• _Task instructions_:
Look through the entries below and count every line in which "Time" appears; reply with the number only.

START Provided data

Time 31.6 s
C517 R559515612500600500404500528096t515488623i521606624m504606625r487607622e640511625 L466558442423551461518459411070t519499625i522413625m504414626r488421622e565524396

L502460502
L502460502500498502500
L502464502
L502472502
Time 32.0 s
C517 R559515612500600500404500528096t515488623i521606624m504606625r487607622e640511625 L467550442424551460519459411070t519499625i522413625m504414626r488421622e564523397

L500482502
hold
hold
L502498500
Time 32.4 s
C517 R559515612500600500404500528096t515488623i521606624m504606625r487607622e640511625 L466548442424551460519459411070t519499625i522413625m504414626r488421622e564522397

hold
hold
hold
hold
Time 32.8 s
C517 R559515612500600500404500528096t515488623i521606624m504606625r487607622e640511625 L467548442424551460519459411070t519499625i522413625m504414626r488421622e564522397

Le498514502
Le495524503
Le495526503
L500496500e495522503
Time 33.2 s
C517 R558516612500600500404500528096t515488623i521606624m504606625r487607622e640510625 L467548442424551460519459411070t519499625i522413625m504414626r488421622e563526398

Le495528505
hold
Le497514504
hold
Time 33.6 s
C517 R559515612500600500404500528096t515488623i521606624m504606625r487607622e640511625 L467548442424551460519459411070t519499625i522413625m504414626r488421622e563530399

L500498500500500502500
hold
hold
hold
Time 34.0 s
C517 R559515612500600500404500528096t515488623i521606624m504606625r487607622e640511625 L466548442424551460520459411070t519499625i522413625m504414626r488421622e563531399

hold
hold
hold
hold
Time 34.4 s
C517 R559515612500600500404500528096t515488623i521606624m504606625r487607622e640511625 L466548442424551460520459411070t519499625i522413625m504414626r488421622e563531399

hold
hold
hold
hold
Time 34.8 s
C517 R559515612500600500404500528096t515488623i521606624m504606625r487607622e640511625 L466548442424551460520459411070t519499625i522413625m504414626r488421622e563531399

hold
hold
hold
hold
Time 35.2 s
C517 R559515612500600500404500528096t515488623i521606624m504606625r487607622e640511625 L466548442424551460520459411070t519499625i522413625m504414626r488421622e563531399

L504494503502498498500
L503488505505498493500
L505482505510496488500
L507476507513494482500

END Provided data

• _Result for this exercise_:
10